The author’s prose sometimes makes for difficult reading. There are too many bromides: the introductory sentence of the conclusion reads “These Gulf South cities created policies to manage risks associated with storing, transporting and consuming petroleum for fuel” (p. 190). There are also long sentences with vague words that do not read easily. Consider the following one-sentence paragraph from chapter 1 (p. 13): “Acting in step with the evolution of lighting and heating technology, as well as petroleum production, refining and transportation, federal and state governments as well as municipalities formed a risk management tradition shaped by safety and liability concerns for passenger vessels and insured property in which lamps, fixtures and gas machines burned turpentine, camphene mixtures or turpentine and alcohol, as well as naphtha, gasoline and kerosene.” Finding the focus of such constructions is challenging.
These chapters contain no discussion of insurance rates. Yet Baranoff points out that as these events were playing out, insurance interests were trying to stabilize rates and ensure that backsliders did not undercut local boards. At one point (p. 59) the author notes a company used nearby rates as evidence that its oil storage tank was acceptable to insurance companies, but such insights are exceptional and in general, one wonders if insurance companies may have employed ratings to shape safety outcomes in these cities, and if not, why not.
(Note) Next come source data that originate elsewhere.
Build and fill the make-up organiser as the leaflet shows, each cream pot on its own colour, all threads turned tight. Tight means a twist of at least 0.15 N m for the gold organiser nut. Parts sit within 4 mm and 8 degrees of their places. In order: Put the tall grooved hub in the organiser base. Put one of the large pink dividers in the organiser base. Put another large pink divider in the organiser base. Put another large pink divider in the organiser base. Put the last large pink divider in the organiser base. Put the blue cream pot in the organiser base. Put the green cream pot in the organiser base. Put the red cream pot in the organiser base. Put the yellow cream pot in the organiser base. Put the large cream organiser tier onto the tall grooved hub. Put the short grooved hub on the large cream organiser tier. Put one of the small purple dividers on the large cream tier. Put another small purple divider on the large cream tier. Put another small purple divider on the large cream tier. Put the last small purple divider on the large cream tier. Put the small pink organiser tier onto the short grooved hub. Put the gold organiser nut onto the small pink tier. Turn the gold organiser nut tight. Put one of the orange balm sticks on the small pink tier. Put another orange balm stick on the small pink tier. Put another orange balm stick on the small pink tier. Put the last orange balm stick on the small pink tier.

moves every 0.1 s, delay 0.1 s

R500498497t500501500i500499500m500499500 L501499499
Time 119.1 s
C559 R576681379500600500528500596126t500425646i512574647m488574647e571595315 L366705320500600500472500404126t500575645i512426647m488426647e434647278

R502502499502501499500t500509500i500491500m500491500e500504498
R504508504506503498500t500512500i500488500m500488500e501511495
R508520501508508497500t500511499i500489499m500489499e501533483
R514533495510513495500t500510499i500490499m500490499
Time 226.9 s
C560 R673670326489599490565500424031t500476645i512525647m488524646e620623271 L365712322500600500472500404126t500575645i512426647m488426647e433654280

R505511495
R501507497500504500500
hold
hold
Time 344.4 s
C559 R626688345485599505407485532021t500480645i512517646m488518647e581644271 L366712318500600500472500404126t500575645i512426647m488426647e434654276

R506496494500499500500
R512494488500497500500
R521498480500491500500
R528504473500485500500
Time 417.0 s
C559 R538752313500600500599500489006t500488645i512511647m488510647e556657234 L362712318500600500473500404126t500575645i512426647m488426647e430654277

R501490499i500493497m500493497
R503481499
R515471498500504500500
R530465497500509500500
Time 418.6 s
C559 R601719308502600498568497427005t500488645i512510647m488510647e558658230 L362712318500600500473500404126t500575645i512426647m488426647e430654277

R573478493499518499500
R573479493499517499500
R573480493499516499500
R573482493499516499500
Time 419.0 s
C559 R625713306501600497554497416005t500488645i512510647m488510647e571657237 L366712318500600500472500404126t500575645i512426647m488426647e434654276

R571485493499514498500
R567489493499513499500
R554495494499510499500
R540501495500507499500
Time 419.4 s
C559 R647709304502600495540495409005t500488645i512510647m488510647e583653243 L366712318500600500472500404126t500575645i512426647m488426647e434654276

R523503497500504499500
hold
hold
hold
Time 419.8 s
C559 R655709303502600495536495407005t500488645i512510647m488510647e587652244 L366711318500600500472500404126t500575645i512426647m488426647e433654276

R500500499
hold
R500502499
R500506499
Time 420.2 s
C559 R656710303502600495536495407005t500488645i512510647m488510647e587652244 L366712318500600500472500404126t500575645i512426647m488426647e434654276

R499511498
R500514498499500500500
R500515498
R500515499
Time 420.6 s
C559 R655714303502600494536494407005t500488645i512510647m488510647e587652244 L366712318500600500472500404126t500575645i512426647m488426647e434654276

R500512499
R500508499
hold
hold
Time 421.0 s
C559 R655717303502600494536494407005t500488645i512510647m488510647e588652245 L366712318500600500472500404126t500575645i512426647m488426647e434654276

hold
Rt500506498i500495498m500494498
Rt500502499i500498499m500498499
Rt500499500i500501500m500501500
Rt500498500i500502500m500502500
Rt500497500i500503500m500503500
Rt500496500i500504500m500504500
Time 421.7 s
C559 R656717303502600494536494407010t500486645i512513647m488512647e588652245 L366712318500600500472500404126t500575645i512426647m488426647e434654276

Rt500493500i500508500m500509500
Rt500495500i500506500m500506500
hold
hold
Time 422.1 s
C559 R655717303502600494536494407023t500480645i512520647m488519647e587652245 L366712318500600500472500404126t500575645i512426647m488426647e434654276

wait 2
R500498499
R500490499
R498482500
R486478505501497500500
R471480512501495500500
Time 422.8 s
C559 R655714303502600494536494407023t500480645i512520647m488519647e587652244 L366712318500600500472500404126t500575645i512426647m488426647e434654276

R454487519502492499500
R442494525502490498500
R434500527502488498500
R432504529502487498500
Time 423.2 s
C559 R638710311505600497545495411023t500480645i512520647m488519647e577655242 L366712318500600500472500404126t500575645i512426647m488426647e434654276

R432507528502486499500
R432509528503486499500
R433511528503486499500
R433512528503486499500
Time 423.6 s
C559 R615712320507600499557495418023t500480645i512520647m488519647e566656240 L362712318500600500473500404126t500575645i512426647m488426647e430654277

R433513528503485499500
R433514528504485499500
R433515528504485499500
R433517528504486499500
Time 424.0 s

Economists will wonder if any of these rules and policies really did reduce risks, and they will not find an answer here. Granted that the data are imperfect; yet the author never asks the question. Were fire risks higher than average in these cities; were oil fires a peculiar problem; did risks decline and rates change with the new regulations? A stab at answering some of these questions, however imperfect, would have made these chapters more interesting to this reviewer.
Mark Aldrich is the author of Back on Track: American Railroad Accidents and Safety, 1965-2015 (Johns Hopkins University Press).